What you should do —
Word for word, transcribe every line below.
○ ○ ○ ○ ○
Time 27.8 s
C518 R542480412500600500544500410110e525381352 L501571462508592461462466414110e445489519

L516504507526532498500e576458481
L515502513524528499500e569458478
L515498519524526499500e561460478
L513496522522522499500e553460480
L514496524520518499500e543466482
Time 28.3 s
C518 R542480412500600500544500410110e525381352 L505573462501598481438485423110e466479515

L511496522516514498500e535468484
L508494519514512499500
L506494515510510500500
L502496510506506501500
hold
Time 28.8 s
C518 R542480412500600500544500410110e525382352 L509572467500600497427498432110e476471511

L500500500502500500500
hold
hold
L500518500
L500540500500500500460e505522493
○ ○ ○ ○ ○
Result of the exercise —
Time 27.8 s
C518 R542480412500600500544500410110e525381352 L501571462508592461462466414110e445489519

L516504507526532498500e576458481
L515502513524528499500e569458478
L515498519524526499500e561460478
L513496522522522499500e553460480
L514496524520518499500e543466482
Time 28.3 s
C518 R542480412500600500544500410110e525381352 L505573462501598481438485423110e466479515

L511496522516514498500e535468484
L508494519514512499500
L506494515510510500500
L502496510506506501500
hold
Time 28.8 s
C518 R542480412500600500544500410110e525382352 L509572467500600497427498432110e476471511

L500500500502500500500
hold
hold
L500518500
L500540500500500500460e505522493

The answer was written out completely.